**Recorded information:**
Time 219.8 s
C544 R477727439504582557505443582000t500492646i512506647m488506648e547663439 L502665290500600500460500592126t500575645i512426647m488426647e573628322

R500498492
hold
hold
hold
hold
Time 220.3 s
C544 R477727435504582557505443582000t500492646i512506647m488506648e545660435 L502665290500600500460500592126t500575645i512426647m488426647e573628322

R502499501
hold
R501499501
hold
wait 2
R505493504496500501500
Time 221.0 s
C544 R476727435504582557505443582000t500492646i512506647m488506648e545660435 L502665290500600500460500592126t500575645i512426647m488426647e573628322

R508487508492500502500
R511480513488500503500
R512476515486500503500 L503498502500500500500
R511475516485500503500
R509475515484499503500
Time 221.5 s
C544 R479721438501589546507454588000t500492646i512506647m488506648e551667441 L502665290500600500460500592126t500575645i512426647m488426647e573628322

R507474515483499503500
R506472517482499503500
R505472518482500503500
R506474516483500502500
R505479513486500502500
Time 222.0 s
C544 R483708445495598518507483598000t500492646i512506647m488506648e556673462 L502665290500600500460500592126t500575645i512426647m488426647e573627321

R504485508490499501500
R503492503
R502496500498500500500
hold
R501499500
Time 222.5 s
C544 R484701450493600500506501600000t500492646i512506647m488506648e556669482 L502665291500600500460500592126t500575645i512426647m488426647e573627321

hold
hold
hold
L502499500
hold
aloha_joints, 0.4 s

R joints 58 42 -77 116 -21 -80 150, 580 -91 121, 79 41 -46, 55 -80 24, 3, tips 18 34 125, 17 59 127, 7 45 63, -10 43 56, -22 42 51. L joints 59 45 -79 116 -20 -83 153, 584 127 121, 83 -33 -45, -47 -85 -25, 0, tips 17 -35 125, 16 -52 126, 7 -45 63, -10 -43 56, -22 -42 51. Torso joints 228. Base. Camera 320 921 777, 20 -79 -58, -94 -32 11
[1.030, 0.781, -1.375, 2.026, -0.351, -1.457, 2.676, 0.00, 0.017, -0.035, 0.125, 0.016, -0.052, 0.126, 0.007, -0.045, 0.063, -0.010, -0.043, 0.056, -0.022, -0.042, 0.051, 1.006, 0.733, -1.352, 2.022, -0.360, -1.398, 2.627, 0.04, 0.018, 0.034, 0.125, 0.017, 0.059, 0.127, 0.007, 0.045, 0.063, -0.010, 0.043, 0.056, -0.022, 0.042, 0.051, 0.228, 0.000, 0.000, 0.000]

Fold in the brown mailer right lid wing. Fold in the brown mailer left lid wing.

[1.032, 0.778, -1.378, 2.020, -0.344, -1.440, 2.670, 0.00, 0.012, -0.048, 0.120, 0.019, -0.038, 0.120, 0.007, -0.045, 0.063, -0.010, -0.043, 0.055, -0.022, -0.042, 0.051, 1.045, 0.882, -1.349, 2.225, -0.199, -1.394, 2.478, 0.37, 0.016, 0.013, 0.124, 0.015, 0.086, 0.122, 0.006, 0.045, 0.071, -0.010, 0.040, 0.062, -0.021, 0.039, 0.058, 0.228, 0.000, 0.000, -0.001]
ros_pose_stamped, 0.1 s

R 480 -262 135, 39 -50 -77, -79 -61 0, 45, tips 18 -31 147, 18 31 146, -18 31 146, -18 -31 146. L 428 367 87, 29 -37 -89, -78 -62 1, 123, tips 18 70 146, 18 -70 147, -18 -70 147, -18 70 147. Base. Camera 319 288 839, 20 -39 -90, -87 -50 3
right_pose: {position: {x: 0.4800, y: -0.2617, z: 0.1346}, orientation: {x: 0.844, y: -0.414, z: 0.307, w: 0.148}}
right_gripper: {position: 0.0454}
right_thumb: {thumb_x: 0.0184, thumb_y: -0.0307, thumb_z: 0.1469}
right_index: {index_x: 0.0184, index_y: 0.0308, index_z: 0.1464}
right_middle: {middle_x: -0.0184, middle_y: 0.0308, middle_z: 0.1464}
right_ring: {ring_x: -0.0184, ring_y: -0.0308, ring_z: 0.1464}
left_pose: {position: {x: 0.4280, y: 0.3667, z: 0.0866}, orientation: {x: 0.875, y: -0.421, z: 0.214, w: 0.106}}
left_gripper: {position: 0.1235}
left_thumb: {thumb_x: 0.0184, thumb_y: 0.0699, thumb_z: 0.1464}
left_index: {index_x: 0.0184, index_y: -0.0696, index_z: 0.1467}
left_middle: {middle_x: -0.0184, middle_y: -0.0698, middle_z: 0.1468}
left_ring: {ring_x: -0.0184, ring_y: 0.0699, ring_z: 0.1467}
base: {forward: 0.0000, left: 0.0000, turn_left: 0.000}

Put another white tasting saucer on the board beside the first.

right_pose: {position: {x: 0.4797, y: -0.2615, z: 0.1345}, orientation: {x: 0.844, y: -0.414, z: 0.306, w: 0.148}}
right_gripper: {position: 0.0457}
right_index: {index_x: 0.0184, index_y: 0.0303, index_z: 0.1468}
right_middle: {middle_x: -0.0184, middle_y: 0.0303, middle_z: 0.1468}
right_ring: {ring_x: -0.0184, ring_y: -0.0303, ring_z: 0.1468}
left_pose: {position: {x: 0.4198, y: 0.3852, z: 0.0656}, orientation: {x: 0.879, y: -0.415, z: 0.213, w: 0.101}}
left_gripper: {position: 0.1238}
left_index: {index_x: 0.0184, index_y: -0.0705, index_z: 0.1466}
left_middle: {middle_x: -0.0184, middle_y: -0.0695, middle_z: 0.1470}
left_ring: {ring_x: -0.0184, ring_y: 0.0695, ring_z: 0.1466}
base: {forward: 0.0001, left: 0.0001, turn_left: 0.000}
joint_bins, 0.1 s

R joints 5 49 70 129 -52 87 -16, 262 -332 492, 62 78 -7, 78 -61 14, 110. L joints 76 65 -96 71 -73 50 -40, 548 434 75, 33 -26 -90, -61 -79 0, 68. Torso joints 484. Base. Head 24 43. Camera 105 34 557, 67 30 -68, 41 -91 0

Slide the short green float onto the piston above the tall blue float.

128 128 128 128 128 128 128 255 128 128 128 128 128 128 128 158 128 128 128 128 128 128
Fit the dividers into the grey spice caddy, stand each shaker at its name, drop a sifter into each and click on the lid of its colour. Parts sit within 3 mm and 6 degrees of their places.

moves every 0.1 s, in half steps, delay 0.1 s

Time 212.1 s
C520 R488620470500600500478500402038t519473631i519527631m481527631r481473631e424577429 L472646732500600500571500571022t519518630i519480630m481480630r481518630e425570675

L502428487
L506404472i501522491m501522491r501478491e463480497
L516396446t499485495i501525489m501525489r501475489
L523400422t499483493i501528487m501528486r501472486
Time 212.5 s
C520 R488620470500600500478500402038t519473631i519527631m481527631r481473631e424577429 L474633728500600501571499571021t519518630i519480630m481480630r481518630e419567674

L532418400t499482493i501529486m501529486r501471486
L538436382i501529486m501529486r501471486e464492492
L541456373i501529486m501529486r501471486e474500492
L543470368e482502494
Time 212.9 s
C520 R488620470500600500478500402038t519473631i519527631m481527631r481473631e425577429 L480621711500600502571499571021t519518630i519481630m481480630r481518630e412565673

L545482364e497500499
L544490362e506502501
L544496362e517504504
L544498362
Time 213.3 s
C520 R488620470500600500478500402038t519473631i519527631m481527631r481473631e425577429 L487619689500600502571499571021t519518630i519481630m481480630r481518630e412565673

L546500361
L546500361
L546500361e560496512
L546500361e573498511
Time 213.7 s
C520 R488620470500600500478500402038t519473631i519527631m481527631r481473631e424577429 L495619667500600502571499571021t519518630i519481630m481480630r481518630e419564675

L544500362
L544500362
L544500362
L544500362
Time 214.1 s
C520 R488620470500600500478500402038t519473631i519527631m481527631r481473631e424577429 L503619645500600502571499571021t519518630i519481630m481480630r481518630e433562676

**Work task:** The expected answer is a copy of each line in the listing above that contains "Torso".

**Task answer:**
R joints 58 42 -77 116 -21 -80 150, 580 -91 121, 79 41 -46, 55 -80 24, 3, tips 18 34 125, 17 59 127, 7 45 63, -10 43 56, -22 42 51. L joints 59 45 -79 116 -20 -83 153, 584 127 121, 83 -33 -45, -47 -85 -25, 0, tips 17 -35 125, 16 -52 126, 7 -45 63, -10 -43 56, -22 -42 51. Torso joints 228. Base. Camera 320 921 777, 20 -79 -58, -94 -32 11
R joints 5 49 70 129 -52 87 -16, 262 -332 492, 62 78 -7, 78 -61 14, 110. L joints 76 65 -96 71 -73 50 -40, 548 434 75, 33 -26 -90, -61 -79 0, 68. Torso joints 484. Base. Head 24 43. Camera 105 34 557, 67 30 -68, 41 -91 0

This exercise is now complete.